The extraction of the produced hydrocarbons from the yeast cells via the general laboratory technique of cell lysing is expected to be infeasible in an industrial setting and hence there is a need to enable extraction from the media itself. In addition to that the increase in cellular hydrocarbons could be toxic to our yeast Yarrowia lipolytica. To tackle both these issues, initially we came up with the solution of overexpressing the existing efflux pump in Y.lipolytica to actively pump the hydrocarbons out of the cells.

We chose the ATP-Binding Cassette 2 (ABC2) transporter as a candidate for this because of existing literature on its ability to improve alkane tolerance in Y.lipolytica by pumping them out.[1]

Efflux pumps are known to exhibit affinity towards a broad range of substrates, and in the context of our project, ABC2 transporter is expected to show similar affinity towards both fatty acids and alkanes. This poses an issue because in the last step of our engineered pathway, fatty acids (palmitic acid, stearic acid, oleic acid and linoleic acid) are converted into the associated alkanes (pentadecane, heptadecane, heptadecene and heptadecadiene respectively) via the action of photo-decarboxylase from C.variabilis (CvFAP) .An increased outflux of fatty acids from the cell implies a flux leakage from our engineered pathway , resulting in an overall decrease in the efficiency of our solution.

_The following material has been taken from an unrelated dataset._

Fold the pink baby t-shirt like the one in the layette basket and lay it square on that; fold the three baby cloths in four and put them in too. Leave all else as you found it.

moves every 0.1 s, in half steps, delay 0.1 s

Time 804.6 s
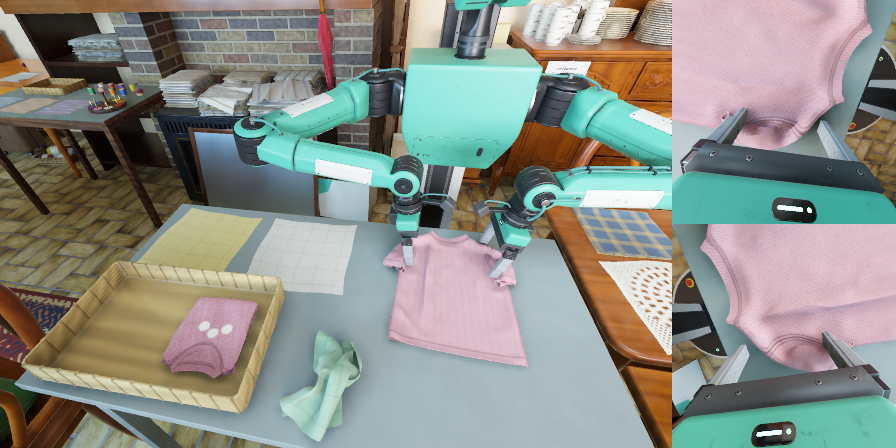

To overcome this issue we decided to engineer the ABC2 transporter pump from Y.lipolytica with the objective of biasing its affinity more towards the alkanes compared to the fatty acids. We propose that the overexpression of our engineered efflux pump in the yeast cells should make the extraction of our desired hydrocarbons from the medium feasible without compromising on the flux flow in our engineered pathway.

Structure and Mechanism of ABC Transporters

ATP-binding cassette transporters are a family of ubiquitous membrane-bound proteins found in all prokaryotes as well plants, fungi, yeast and animals and plays a crucial role in the transport of a wide range of substances across biological membranes. Structurally the ABC transporters comprises of two Transmembrane Domains (TMDs), which contain helices that form a channel for the substrate transport and two Nucleotide Binding Domains (NBDs), involved in ATP hydrolysis.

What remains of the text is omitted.